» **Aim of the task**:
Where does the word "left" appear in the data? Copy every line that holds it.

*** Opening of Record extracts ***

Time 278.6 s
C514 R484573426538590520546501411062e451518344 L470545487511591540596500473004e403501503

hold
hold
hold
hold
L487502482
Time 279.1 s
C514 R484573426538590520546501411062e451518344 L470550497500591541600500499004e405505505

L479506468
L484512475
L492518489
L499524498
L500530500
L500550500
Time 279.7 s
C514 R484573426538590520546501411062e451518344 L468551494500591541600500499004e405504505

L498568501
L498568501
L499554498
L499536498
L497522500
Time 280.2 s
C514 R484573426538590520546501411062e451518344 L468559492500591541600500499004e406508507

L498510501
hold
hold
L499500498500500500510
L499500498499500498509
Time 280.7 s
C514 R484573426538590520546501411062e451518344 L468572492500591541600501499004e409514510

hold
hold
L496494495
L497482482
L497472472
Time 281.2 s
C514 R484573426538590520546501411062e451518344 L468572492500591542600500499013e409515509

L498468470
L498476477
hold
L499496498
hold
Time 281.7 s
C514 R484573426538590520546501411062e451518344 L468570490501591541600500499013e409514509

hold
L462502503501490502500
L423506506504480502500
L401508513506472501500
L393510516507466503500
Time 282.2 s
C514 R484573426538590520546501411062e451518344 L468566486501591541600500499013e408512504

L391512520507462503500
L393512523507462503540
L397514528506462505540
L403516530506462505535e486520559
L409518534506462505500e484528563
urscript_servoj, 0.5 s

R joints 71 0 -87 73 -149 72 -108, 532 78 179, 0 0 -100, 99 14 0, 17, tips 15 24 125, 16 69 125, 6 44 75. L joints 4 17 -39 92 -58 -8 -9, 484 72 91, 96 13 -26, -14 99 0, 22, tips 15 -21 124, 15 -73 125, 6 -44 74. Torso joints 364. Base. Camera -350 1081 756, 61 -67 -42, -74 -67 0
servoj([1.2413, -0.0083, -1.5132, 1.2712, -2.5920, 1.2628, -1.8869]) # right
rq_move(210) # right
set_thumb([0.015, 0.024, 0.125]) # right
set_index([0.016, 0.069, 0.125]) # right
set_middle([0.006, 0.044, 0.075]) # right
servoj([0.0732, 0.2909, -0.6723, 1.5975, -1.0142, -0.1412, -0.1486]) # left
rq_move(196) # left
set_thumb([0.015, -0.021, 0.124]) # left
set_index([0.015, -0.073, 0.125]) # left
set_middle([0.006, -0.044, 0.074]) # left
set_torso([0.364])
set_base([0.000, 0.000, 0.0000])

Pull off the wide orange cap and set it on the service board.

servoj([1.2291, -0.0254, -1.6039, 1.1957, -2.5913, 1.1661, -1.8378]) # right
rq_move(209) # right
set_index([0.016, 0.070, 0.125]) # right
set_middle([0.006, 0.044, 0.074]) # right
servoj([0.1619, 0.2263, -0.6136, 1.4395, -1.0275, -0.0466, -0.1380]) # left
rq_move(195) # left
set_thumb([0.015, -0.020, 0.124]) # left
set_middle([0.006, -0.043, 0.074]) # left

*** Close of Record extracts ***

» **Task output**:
servoj([0.0732, 0.2909, -0.6723, 1.5975, -1.0142, -0.1412, -0.1486]) # left
rq_move(196) # left
set_thumb([0.015, -0.021, 0.124]) # left
set_index([0.015, -0.073, 0.125]) # left
set_middle([0.006, -0.044, 0.074]) # left
servoj([0.1619, 0.2263, -0.6136, 1.4395, -1.0275, -0.0466, -0.1380]) # left
rq_move(195) # left
set_thumb([0.015, -0.020, 0.124]) # left
set_middle([0.006, -0.043, 0.074]) # left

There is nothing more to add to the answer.